As 2020 draws to a close—finally—employers may take advantage of several tax credits for employee wages. Consider these four tax-saving opportunities created by recent tax legislation.
1. Family and medical leave credit: This credit, authorized by the Tax Cuts and Jobs Act (TCJA), was initially scheduled to end after 2019. But the Taxpayer Certainty and Disaster Relief Act passed earlier this year extended it through 2020.
The credit is based on wages paid to qualified employees who are on family and medical leave under a written plan. To qualify, the plan must meet the following requirements:
At least two weeks of paid family and medical leave must be paid to qualified full-time employees.
The paid leave can’t be less than 50% of the wages normally paid to the employee.
The credit percentage ranges from 12.5% to 25% of wages. It can be claimed only for wages paid to employees who have worked for the employer for at least one year and received no more than $72,000 in compensation (indexed for inflation) in the prior year.
2. Employee retention credit: The massive Coronavirus Aid, Relief, and Economic Security (CARES) Act established the employee retention credit (ERC). This credit is equal to 50% of the first $10,000 of qualified wages paid to employees after March 12, 2020 and before January 1, 2021. It is a refundable credit offsetting the Social Security component of payroll tax.

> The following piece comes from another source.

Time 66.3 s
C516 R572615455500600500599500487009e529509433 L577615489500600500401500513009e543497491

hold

An employer is eligible for the ERC if it—
Fully or partially suspended operations during any calendar quarter in the year due to government orders on the COVID-19 pandemic; or
It experiences a significant decline in gross receipts. For these purposes, a “significant decline” occurs if gross receipts equal less than 50% of the gross receipts for the same calendar quarter in 2019.

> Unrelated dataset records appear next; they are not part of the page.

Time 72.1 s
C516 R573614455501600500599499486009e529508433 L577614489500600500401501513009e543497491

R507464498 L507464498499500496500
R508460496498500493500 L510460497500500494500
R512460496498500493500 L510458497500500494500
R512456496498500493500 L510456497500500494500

3. COVID-19-related credit: The Families First Coronavirus Response Act (FFCRA) provides employers with a tax credit covering certain costs of required paid sick leaves and expanded family and medical leaves for reasons relating to COVID-19. This credit is available for wages paid from April 1, 2020, through December 31, 2020.
To qualify, employers with fewer than 500 employees must provide emergency paid sick leave to an eligible employee, up to a maximum total of $5,110, who is in COVID-19 quarantine or seeking a coronavirus diagnosis.
This credit is also refundable and offsets the Social Security component of payroll tax. Contact your professional tax advisor about interaction with the other credits.
4. Work Opportunity Tax Credit: Prior to the TCJA and CARES Act, employers could claim the Work Opportunity Tax Credit (WOTC) for hiring employees from certain disadvantaged groups.
The credit is generally equal to 25% of first-year wages up to $6,000, for a maximum credit of $1,500. However, special rules may apply to certain groups. For example, the maximum credit for a veteran with a service-related disability is $9,600.
Currently, the WOTC is scheduled to expire after 2020. However, it has been extended multiple times in the past and could be revived again. We will continue to provide updates.